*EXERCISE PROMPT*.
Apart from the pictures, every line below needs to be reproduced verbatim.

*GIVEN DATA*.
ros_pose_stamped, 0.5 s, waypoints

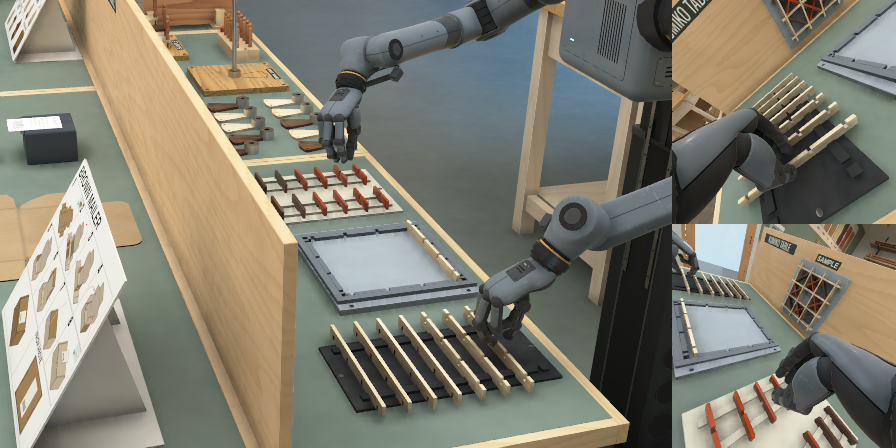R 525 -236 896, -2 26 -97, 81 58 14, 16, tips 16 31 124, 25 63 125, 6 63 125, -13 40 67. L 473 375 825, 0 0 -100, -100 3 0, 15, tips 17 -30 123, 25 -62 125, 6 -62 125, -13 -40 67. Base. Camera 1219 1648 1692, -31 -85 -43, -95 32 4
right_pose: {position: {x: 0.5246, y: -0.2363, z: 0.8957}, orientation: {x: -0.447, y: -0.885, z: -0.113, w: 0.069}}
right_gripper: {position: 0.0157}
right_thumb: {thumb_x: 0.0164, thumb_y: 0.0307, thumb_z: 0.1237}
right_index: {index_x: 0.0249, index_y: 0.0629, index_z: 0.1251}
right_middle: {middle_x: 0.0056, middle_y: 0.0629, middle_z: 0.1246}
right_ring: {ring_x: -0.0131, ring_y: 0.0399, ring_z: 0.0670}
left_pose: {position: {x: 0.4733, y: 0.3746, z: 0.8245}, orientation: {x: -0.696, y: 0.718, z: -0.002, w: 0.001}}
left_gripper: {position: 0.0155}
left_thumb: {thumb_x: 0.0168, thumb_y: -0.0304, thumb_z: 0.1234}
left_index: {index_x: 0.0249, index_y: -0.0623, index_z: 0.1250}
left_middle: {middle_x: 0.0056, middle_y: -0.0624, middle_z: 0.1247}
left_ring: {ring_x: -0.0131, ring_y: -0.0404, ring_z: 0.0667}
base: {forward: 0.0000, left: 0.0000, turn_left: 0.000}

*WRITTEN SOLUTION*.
ros_pose_stamped, 0.5 s, waypoints

R 525 -236 896, -2 26 -97, 81 58 14, 16, tips 16 31 124, 25 63 125, 6 63 125, -13 40 67. L 473 375 825, 0 0 -100, -100 3 0, 15, tips 17 -30 123, 25 -62 125, 6 -62 125, -13 -40 67. Base. Camera 1219 1648 1692, -31 -85 -43, -95 32 4
right_pose: {position: {x: 0.5246, y: -0.2363, z: 0.8957}, orientation: {x: -0.447, y: -0.885, z: -0.113, w: 0.069}}
right_gripper: {position: 0.0157}
right_thumb: {thumb_x: 0.0164, thumb_y: 0.0307, thumb_z: 0.1237}
right_index: {index_x: 0.0249, index_y: 0.0629, index_z: 0.1251}
right_middle: {middle_x: 0.0056, middle_y: 0.0629, middle_z: 0.1246}
right_ring: {ring_x: -0.0131, ring_y: 0.0399, ring_z: 0.0670}
left_pose: {position: {x: 0.4733, y: 0.3746, z: 0.8245}, orientation: {x: -0.696, y: 0.718, z: -0.002, w: 0.001}}
left_gripper: {position: 0.0155}
left_thumb: {thumb_x: 0.0168, thumb_y: -0.0304, thumb_z: 0.1234}
left_index: {index_x: 0.0249, index_y: -0.0623, index_z: 0.1250}
left_middle: {middle_x: 0.0056, middle_y: -0.0624, middle_z: 0.1247}
left_ring: {ring_x: -0.0131, ring_y: -0.0404, ring_z: 0.0667}
base: {forward: 0.0000, left: 0.0000, turn_left: 0.000}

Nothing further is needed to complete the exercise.